Manually configure the SSH mutual trust and sudo without password

This section describes how to manually configure the SSH mutual trust and sudo without password. It is recommended to use TiUP for deployment, which automatically configure SSH mutual trust and login without password. If you deploy TiDB clusters using TiUP, ignore this section.

  1. Log in to the target machine respectively using the root user account, create the tidb user and set the login password.

    {{< copyable "shell-root" >}}

    useradd tidb && \
    passwd tidb
  2. To configure sudo without password, run the following command, and add tidb ALL=(ALL) NOPASSWD: ALL to the end of the file:

    {{< copyable "shell-root" >}}

    visudo
    tidb ALL=(ALL) NOPASSWD: ALL
    
  3. Use the tidb user to log in to the control machine, and run the following command. Replace 10.0.1.1 with the IP of your target machine, and enter the tidb user password of the target machine as prompted. After the command is executed, SSH mutual trust is already created. This applies to other machines as well. Newly created tidb users do not have the .ssh directory. To create such a directory, execute the command that generates the RSA key. To deploy TiDB components on the control machine, configure mutual trust for the control machine and the control machine itself.

    {{< copyable "shell-regular" >}}

    ssh-keygen -t rsa
    ssh-copy-id -i ~/.ssh/id_rsa.pub 10.0.1.1
  4. Log in to the control machine using the tidb user account, and log in to the IP of the target machine using ssh. If you do not need to enter the password and can successfully log in, then the SSH mutual trust is successfully configured.

    {{< copyable "shell-regular" >}}

    ssh 10.0.1.1
  5. After you log in to the target machine using the tidb user, run the following command. If you do not need to enter the password and can switch to the root user, then sudo without password of the tidb user is successfully configured.

    {{< copyable "shell-regular" >}}

    sudo -su root

Install the numactl tool

This section describes how to install the NUMA tool. In online environments, because the hardware configuration is usually higher than required, to better plan the hardware resources, multiple instances of TiDB or TiKV can be deployed on a single machine. In such scenarios, you can use NUMA tools to prevent the competition for CPU resources which might cause reduced performance.

Note:

  • Binding cores using NUMA is a method to isolate CPU resources and is suitable for deploying multiple instances on highly configured physical machines.
  • After completing deployment using tiup cluster deploy, you can use the exec command to perform cluster level management operations.

To install the NUMA tool, take either of the following two methods:

Method 1: Log in to the target node to install NUMA. Take CentOS Linux release 7.7.1908 (Core) as an example.

sudo yum -y install numactl

Method 2: Install NUMA on an existing cluster in batches by running the tiup cluster exec command.

  1. Follow Deploy a TiDB Cluster Using TiUP to deploy a cluster tidb-test.

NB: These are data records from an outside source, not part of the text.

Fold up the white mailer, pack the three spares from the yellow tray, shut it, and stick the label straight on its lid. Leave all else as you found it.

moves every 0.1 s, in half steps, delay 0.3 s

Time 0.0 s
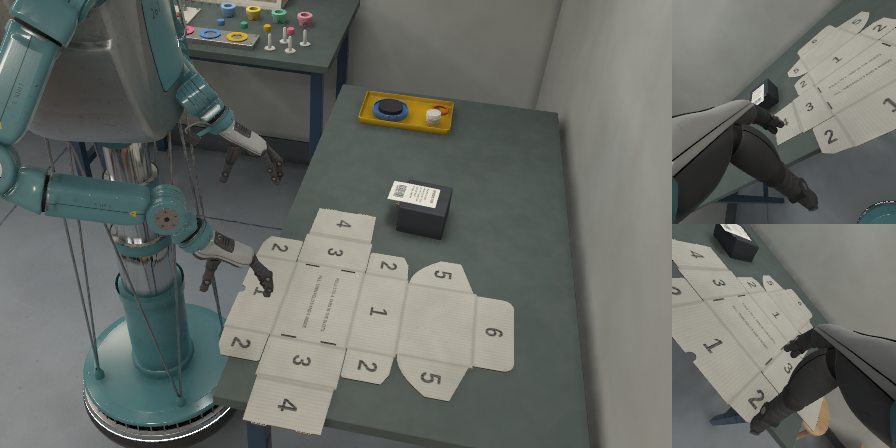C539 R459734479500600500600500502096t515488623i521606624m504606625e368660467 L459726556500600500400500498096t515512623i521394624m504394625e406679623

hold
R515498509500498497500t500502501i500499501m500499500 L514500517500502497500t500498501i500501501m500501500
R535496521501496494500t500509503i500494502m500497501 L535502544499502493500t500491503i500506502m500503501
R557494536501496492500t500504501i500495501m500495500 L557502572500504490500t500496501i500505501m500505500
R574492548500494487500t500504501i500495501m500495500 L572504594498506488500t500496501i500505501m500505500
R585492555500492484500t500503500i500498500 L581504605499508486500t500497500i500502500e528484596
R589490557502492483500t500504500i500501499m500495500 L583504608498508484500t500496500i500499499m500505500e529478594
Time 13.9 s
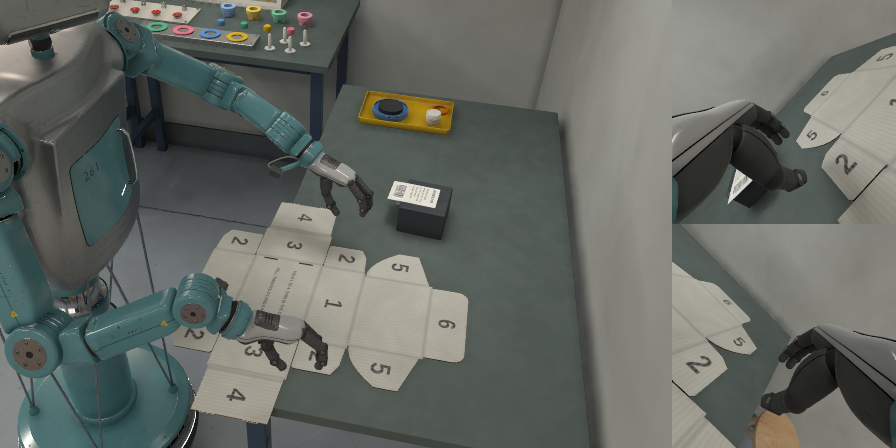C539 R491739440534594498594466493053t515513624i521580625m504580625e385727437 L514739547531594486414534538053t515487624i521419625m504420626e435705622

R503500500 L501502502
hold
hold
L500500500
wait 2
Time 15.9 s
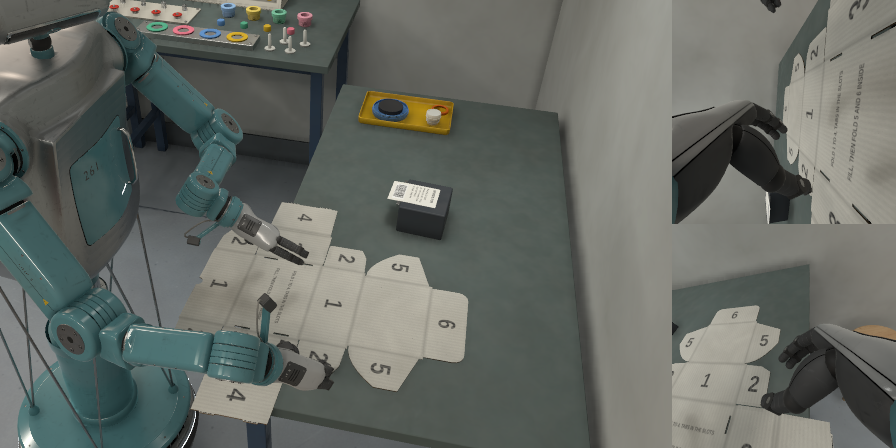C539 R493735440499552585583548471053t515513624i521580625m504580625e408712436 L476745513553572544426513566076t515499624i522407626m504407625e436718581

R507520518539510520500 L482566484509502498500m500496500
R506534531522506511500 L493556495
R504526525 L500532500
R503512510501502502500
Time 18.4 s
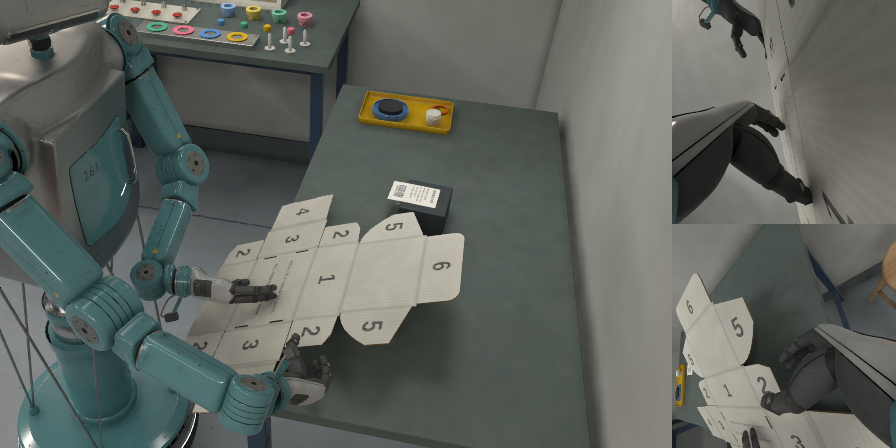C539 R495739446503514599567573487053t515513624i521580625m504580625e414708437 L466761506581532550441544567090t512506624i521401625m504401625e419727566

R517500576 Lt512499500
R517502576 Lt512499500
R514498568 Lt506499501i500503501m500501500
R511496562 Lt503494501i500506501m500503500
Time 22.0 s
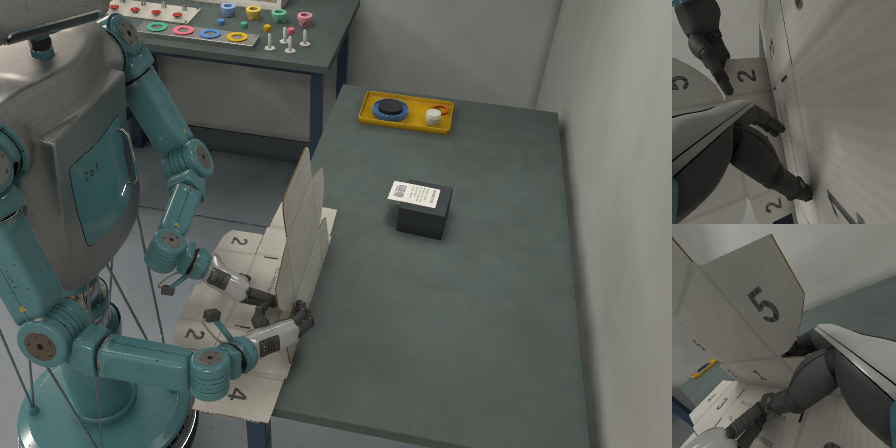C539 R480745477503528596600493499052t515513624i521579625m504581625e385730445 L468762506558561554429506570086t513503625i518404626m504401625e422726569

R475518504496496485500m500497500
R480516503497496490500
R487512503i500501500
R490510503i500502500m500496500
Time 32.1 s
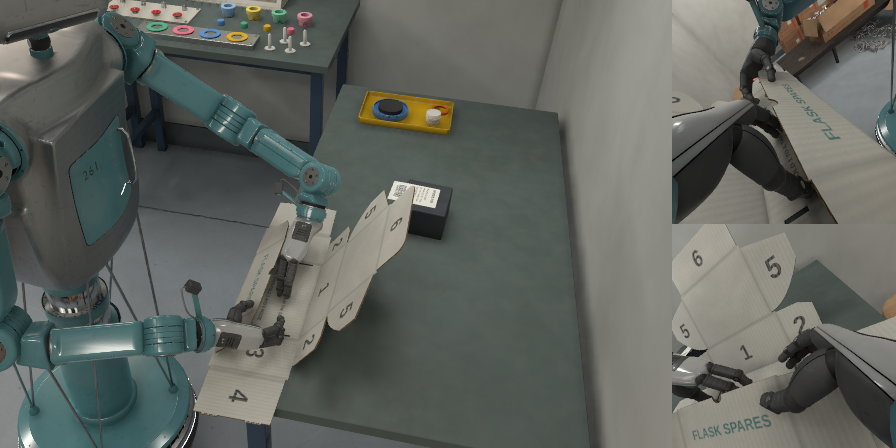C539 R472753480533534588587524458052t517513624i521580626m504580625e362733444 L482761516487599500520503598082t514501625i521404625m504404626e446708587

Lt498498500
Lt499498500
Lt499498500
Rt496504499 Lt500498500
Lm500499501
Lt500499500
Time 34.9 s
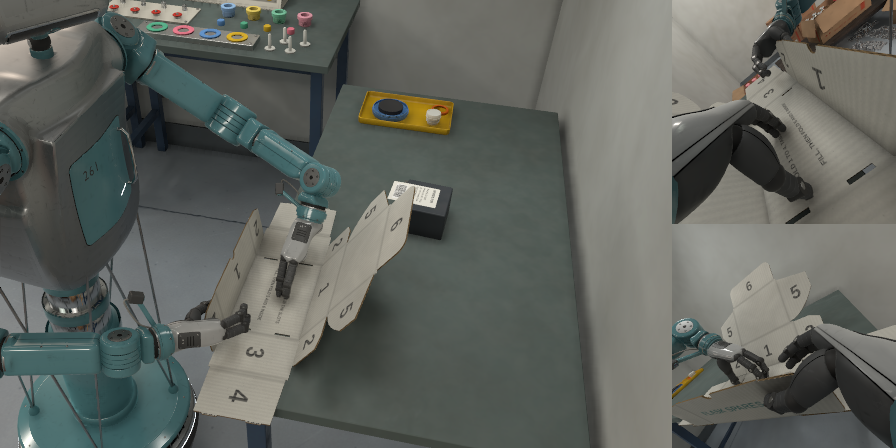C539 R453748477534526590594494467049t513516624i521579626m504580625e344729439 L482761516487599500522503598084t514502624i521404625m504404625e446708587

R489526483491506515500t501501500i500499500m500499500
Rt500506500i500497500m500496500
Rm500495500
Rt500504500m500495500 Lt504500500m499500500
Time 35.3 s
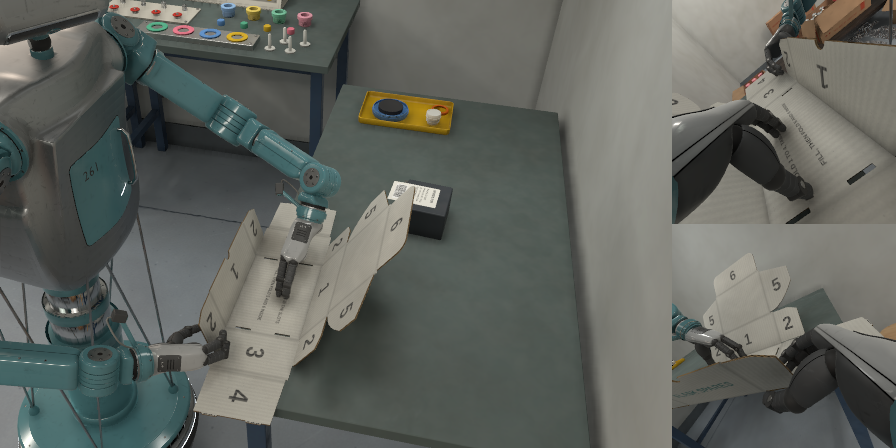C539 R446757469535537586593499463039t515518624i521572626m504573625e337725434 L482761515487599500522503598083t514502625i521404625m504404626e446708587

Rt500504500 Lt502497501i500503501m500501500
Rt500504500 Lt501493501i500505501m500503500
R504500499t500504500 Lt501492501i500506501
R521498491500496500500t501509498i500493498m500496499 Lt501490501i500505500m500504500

If you have installed a TiDB cluster, you can skip this step.

    tiup cluster deploy tidb-test v6.1.0 ./topology.yaml --user root [-p] [-i /home/root/.ssh/gcp_rsa]
  2. Run the tiup cluster exec command using the sudo privilege to install NUMA on all the target machines in the tidb-test cluster:

    tiup cluster exec tidb-test --sudo --command "yum -y install numactl"

    To get help information of the tiup cluster exec command, run the tiup cluster exec --help command.

Disable SELinux

Use the getenforce(8) utility to check if SELinux is disabled or set to permissive. SELinux in enforcing mode can cause deployment failures. For instructions on disabling SELinux, refer to your operating system's documentation.